Improving the Hardware Complexity by Exploiting the Reduced Dynamics-Based Fractional Order Systems

Fractional calculus is finding increased usage in the modeling and control of nonlinear systems with the enhanced robustness. However, from the implementation perspectives, the simultaneous modeling of the systems and the design of controllers with fractional-order operators can bring additional advantages. In this paper, a fractional order model of a nonlinear system along with its controller design and its implementation on a field programmable gate array (FPGA) is undertaken as a case study. Overall, three variants of the controllers are designed, including classical sliding mode controller, fractional controller for an integer model of the plant, and a fractional controller for a fractional model of the plant (FCFP).

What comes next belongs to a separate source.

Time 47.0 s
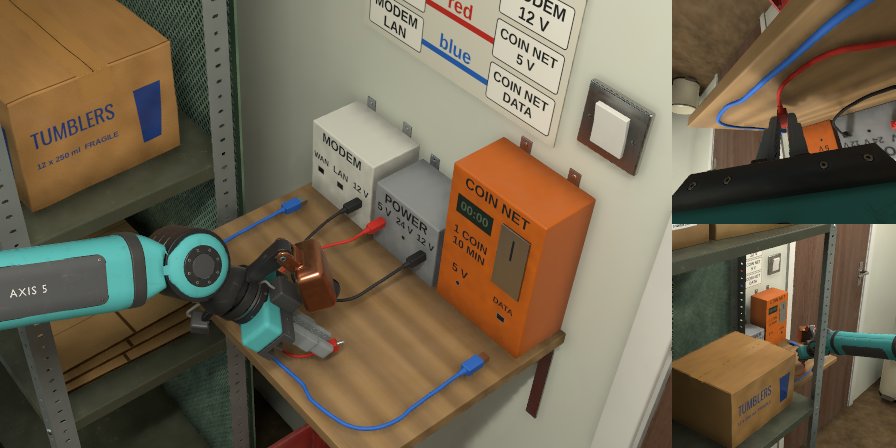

A high-level synthesis approach is used to map all the variants of the controllers on FPGA. The integro-differential fractional operators are realized with infinite impulse response filters architecturally implemented as cascaded second-order sections to withstand quantization effects introduced by fixed-point computations necessary for FPGA implementations. The experimental results demonstrate that the fractional order sliding mode controller-based on fractional order plant (FCFP) exhibits reduced dynamics in sense of fractional integration and differentials. It is further verified that the FCFP is as robust as the classical sliding mode with comparable performance and computational resources.